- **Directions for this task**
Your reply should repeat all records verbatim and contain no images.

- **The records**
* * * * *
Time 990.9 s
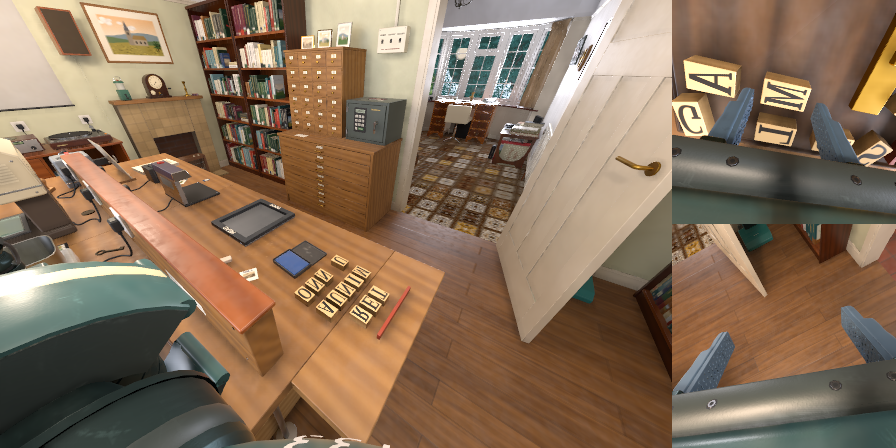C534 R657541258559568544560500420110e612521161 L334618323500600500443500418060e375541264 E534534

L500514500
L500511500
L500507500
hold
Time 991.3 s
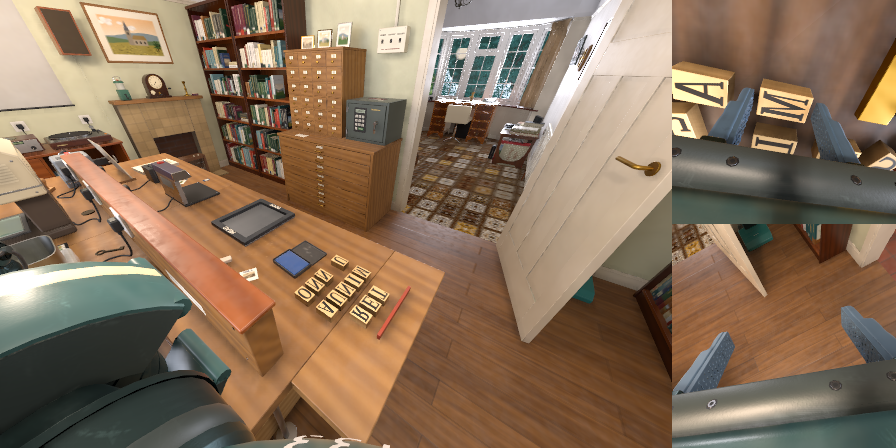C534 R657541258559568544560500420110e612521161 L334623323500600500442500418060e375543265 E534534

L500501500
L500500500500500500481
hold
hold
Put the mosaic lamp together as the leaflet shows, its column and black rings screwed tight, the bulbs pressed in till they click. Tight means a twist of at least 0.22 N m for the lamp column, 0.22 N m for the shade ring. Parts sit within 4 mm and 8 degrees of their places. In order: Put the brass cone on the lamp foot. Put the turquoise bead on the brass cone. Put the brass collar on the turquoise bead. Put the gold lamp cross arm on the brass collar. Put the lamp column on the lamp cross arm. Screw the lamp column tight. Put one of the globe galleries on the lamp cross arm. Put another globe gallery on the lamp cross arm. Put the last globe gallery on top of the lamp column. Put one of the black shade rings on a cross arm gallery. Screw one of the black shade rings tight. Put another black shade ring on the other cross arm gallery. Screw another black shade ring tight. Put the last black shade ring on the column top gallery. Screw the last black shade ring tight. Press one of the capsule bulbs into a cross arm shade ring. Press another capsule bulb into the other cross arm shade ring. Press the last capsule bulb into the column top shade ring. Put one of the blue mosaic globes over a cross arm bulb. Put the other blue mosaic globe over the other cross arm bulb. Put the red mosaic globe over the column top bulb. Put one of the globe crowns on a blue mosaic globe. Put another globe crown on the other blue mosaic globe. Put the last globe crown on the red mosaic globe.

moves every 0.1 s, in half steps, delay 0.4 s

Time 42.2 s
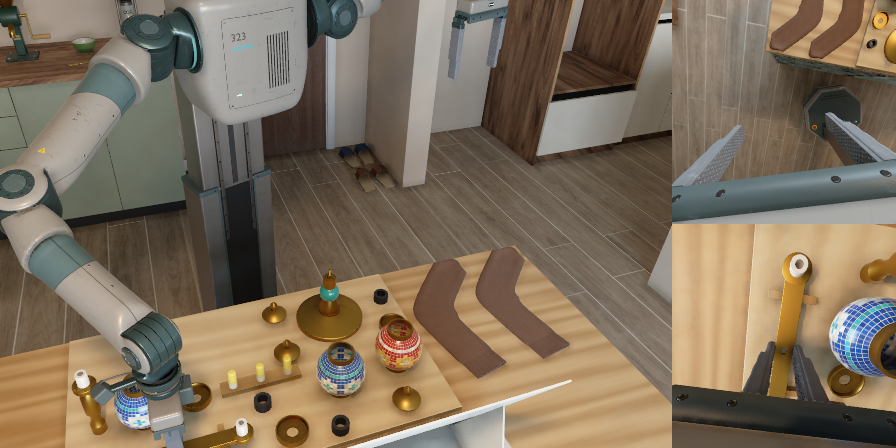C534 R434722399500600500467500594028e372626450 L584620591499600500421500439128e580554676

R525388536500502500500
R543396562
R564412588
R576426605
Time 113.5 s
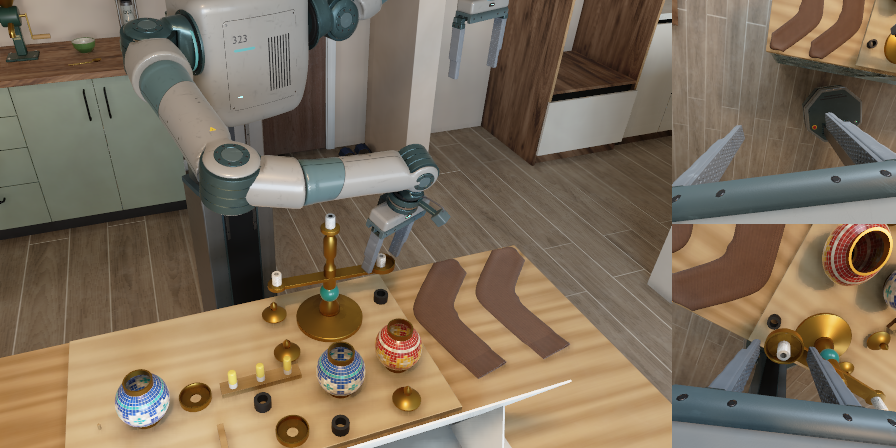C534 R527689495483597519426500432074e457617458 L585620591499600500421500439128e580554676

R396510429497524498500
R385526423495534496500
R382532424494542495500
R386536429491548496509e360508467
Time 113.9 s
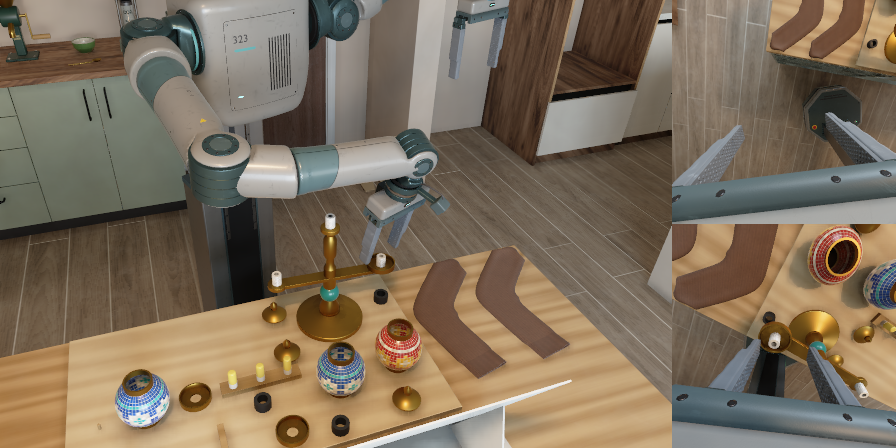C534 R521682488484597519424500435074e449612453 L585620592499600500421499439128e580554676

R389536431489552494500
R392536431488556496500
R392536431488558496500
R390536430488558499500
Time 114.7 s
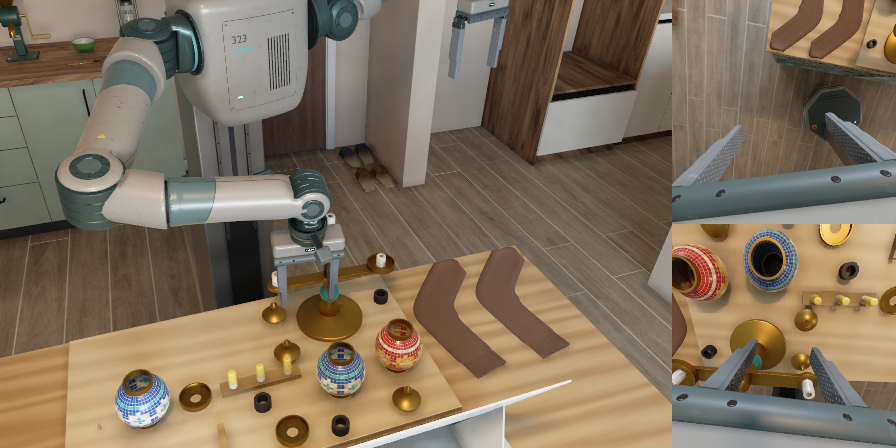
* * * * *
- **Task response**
Time 990.9 s
C534 R657541258559568544560500420110e612521161 L334618323500600500443500418060e375541264 E534534

L500514500
L500511500
L500507500
hold
Time 991.3 s
C534 R657541258559568544560500420110e612521161 L334623323500600500442500418060e375543265 E534534

L500501500
L500500500500500500481
hold
hold
Put the mosaic lamp together as the leaflet shows, its column and black rings screwed tight, the bulbs pressed in till they click. Tight means a twist of at least 0.22 N m for the lamp column, 0.22 N m for the shade ring. Parts sit within 4 mm and 8 degrees of their places. In order: Put the brass cone on the lamp foot. Put the turquoise bead on the brass cone. Put the brass collar on the turquoise bead. Put the gold lamp cross arm on the brass collar. Put the lamp column on the lamp cross arm. Screw the lamp column tight. Put one of the globe galleries on the lamp cross arm. Put another globe gallery on the lamp cross arm. Put the last globe gallery on top of the lamp column. Put one of the black shade rings on a cross arm gallery. Screw one of the black shade rings tight. Put another black shade ring on the other cross arm gallery. Screw another black shade ring tight. Put the last black shade ring on the column top gallery. Screw the last black shade ring tight. Press one of the capsule bulbs into a cross arm shade ring. Press another capsule bulb into the other cross arm shade ring. Press the last capsule bulb into the column top shade ring. Put one of the blue mosaic globes over a cross arm bulb. Put the other blue mosaic globe over the other cross arm bulb. Put the red mosaic globe over the column top bulb. Put one of the globe crowns on a blue mosaic globe. Put another globe crown on the other blue mosaic globe. Put the last globe crown on the red mosaic globe.

moves every 0.1 s, in half steps, delay 0.4 s

Time 42.2 s
C534 R434722399500600500467500594028e372626450 L584620591499600500421500439128e580554676

R525388536500502500500
R543396562
R564412588
R576426605
Time 113.5 s
C534 R527689495483597519426500432074e457617458 L585620591499600500421500439128e580554676

R396510429497524498500
R385526423495534496500
R382532424494542495500
R386536429491548496509e360508467
Time 113.9 s
C534 R521682488484597519424500435074e449612453 L585620592499600500421499439128e580554676

R389536431489552494500
R392536431488556496500
R392536431488558496500
R390536430488558499500
Time 114.7 s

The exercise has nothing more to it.